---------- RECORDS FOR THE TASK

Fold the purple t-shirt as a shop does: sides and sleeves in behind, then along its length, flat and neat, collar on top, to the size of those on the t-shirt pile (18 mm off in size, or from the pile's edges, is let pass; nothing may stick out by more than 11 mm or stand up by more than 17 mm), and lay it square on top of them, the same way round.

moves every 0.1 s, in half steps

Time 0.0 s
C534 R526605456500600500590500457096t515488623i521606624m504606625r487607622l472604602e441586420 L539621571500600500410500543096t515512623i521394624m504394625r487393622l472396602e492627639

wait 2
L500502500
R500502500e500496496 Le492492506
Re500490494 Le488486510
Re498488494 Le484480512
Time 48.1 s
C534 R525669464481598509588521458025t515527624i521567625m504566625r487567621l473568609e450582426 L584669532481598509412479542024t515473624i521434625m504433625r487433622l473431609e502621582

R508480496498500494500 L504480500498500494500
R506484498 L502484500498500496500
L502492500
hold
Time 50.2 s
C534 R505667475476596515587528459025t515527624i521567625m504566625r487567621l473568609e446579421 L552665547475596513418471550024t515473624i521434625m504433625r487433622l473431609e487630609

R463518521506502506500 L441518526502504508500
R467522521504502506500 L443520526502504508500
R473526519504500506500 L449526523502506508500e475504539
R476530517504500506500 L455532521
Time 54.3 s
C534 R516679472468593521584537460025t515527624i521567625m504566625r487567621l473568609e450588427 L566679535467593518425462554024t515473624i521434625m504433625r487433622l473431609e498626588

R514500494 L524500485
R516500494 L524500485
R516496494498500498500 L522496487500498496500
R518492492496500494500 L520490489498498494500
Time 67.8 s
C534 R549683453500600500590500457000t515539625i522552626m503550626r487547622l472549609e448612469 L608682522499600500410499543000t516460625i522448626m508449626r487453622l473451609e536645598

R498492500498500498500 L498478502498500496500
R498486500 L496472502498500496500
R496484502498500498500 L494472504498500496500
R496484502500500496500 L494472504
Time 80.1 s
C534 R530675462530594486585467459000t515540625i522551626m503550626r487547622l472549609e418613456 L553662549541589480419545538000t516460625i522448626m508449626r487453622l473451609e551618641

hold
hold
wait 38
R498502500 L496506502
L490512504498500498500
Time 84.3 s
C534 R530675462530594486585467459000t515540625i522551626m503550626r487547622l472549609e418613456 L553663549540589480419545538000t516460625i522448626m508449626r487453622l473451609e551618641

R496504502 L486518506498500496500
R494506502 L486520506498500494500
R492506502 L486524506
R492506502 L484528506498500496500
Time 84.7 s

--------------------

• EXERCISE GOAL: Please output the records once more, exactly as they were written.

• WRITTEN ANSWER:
Fold the purple t-shirt as a shop does: sides and sleeves in behind, then along its length, flat and neat, collar on top, to the size of those on the t-shirt pile (18 mm off in size, or from the pile's edges, is let pass; nothing may stick out by more than 11 mm or stand up by more than 17 mm), and lay it square on top of them, the same way round.

moves every 0.1 s, in half steps

Time 0.0 s
C534 R526605456500600500590500457096t515488623i521606624m504606625r487607622l472604602e441586420 L539621571500600500410500543096t515512623i521394624m504394625r487393622l472396602e492627639

wait 2
L500502500
R500502500e500496496 Le492492506
Re500490494 Le488486510
Re498488494 Le484480512
Time 48.1 s
C534 R525669464481598509588521458025t515527624i521567625m504566625r487567621l473568609e450582426 L584669532481598509412479542024t515473624i521434625m504433625r487433622l473431609e502621582

R508480496498500494500 L504480500498500494500
R506484498 L502484500498500496500
L502492500
hold
Time 50.2 s
C534 R505667475476596515587528459025t515527624i521567625m504566625r487567621l473568609e446579421 L552665547475596513418471550024t515473624i521434625m504433625r487433622l473431609e487630609

R463518521506502506500 L441518526502504508500
R467522521504502506500 L443520526502504508500
R473526519504500506500 L449526523502506508500e475504539
R476530517504500506500 L455532521
Time 54.3 s
C534 R516679472468593521584537460025t515527624i521567625m504566625r487567621l473568609e450588427 L566679535467593518425462554024t515473624i521434625m504433625r487433622l473431609e498626588

R514500494 L524500485
R516500494 L524500485
R516496494498500498500 L522496487500498496500
R518492492496500494500 L520490489498498494500
Time 67.8 s
C534 R549683453500600500590500457000t515539625i522552626m503550626r487547622l472549609e448612469 L608682522499600500410499543000t516460625i522448626m508449626r487453622l473451609e536645598

R498492500498500498500 L498478502498500496500
R498486500 L496472502498500496500
R496484502498500498500 L494472504498500496500
R496484502500500496500 L494472504
Time 80.1 s
C534 R530675462530594486585467459000t515540625i522551626m503550626r487547622l472549609e418613456 L553662549541589480419545538000t516460625i522448626m508449626r487453622l473451609e551618641

hold
hold
wait 38
R498502500 L496506502
L490512504498500498500
Time 84.3 s
C534 R530675462530594486585467459000t515540625i522551626m503550626r487547622l472549609e418613456 L553663549540589480419545538000t516460625i522448626m508449626r487453622l473451609e551618641

R496504502 L486518506498500496500
R494506502 L486520506498500494500
R492506502 L486524506
R492506502 L484528506498500496500
Time 84.7 s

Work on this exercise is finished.